Across the country, states like Kansas are looking for ways to become more economically competitive and grow their economy. Contrary to a commentary by H. Edward Flentje (“State budget high jinks,” Feb. 24 Opinion), the evidence presented in the American Legislative Exchange Council’s economic competiveness guide, “Rich States, Poor States,” accurately measures state economic competiveness.

In fact, the criticisms of the report that Flentje mentioned are severely lacking in generally accepted research standards and have been debunked by several leading economists, including the former research vice president for the San Francisco Federal Reserve Bank.

Mainstream economists, small-business owners and taxpayers across Kansas know that taxes have an adverse impact on commerce and economic development. Going beyond just solid intuition, a recent literature review from the Tax Foundation found that of 26 peer-reviewed academic studies on the issue since 1983, only three failed to find a negative impact of taxes on economic growth.

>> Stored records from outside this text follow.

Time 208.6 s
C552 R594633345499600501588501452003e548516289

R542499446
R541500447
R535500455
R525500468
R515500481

However, not all taxes were created equal. A study done by the Organization for Economic Cooperation and Development ranked taxes in terms of their relative damage to an economy. The study found that taxes on capital and income were the most damaging, while taxes on consumption and property were the least damaging.

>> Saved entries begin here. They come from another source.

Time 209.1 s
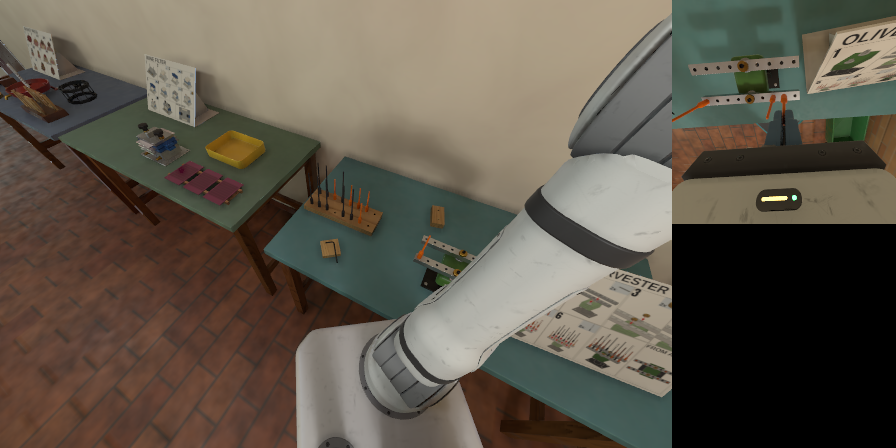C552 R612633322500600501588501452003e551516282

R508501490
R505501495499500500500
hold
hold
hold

That overwhelming academic evidence is augmented by the results from the 50 “laboratories of democracy” across America. In just the past decade, the nine states that avoid a personal income tax greatly outperformed the nine states with the highest personal income-tax rates. The population in states with no income tax has grown 149 percent faster than their high-tax counterparts. While states with high income-tax rates have lost jobs over the past decade, no-income-tax states have seen a healthy 5.4 percent growth in jobs. Even state revenue has grown 82 percent faster in no-income-tax states versus their high-tax counterparts.

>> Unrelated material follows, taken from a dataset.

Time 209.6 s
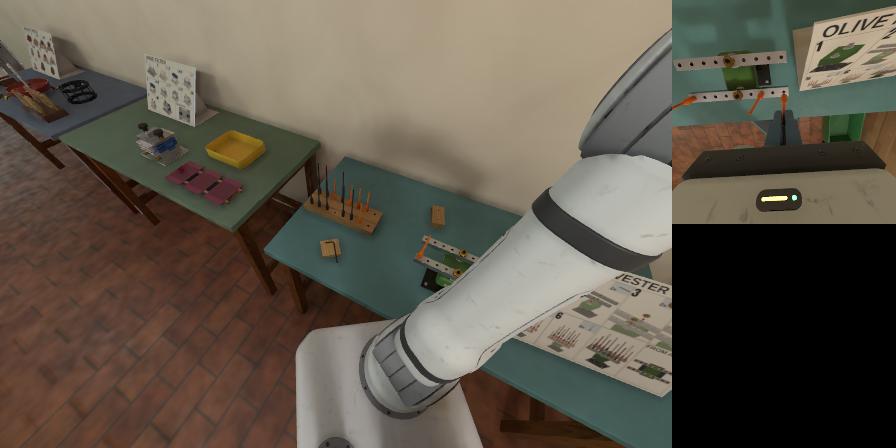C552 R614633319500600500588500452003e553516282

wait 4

What do the critics have to offer? The aforementioned “snake oil” critique is derived by cherry-picking data and then committing several major statistical errors. It measures the growth in state per capita income from 2007 through 2011 (the worst economic slump in recent history) and then has the audacity to suggest low-tax states are struggling economically. Of course, any group of states would look bad during that time period. However, when states are properly measured against one another, the outcome changes dramatically, and the states with competitive tax and labor policies outperform the states with high taxes and big-government policies.

Also, per capita income is a deceiving metric because it penalizes states that have a high rate of population growth and rewards states for losing taxpayers. As taxpayers flee high-tax states for opportunity and jobs, the population decreases, which can substantially spike the per capita income of the state, even though the state’s overall economy has shrunk.

Put simply, efforts to lower taxes on personal income and to reform the tax code to keep tax rates low are anything but tomfoolery, as Flentje suggested. The evidence is clear from academic research and practical experience: Pro-growth tax reform helps to grow the economic pie for everyone and will help Kansas achieve greater economic prosperity.